Aquel día el Señor, antes de abandonar físicamente a los discípulos, hizo un breve resumen de lo que había sido su tarea durante su vida terrena, recordando los momentos más decisivos para nuestra salvación. Con gran concisión, pero con toda exactitud, manifiesta lo que espera de ellos, el sentido de la misión que les encomienda y la fuerza que están a punto de recibir para ser capaces de llevarla a cabo.

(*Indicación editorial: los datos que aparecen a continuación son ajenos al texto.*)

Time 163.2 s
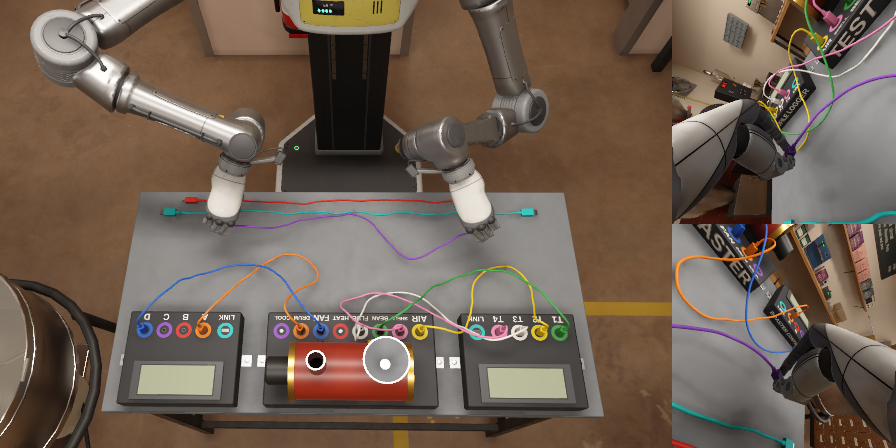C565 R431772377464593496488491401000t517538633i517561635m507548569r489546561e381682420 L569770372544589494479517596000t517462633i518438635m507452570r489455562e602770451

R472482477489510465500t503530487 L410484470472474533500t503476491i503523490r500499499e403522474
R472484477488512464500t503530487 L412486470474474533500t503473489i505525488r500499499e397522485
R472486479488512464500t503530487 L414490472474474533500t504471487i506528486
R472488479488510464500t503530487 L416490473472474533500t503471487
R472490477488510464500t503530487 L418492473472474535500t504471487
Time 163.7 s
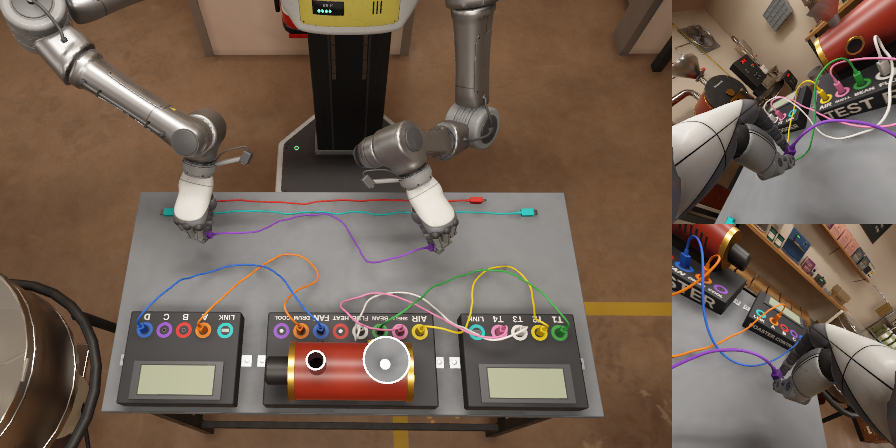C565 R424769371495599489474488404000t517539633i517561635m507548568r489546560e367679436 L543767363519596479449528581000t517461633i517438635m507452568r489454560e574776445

Se había cumplido ya, con su muerte y resurrección, la profecía anunciada por el mismo Dios inmediatamente después del primer pecado: que para lo que había sido el único verdadero mal de los hombres vendría un Salvador, el Mesías. Pues quiso Dios que el hombre, creado a su imagen y semejanza y con capacidad de amarle, pudiera salvar el inmenso abismo que, al haber pecado, lo alejaba de Él y del Paraíso de su intimidad que le tenía reservado. Ese primer pecado y los demás que son consecuencia de nuestra acción libre y de la debilidad causada por aquél, eran el verdadero mal que pesaba sobre la humanidad, muy superior a todas las demás desgracias humanas. Pero ya estaban abiertas las puertas del Cielo; pues, al hacerse hombre el Hijo de Dios, pudo merecer de modo infinito y reparar, por su Pasión y muerte, el pecado. Así, pues, aunque ofendemos a Dios y lo perdemos, siendo nuestro único verdadero bien, gracias al amor divino manifestado en Jesucristo, podemos ser perdonados si, arrepentidos, aceptamos la conversión que nos ofrece.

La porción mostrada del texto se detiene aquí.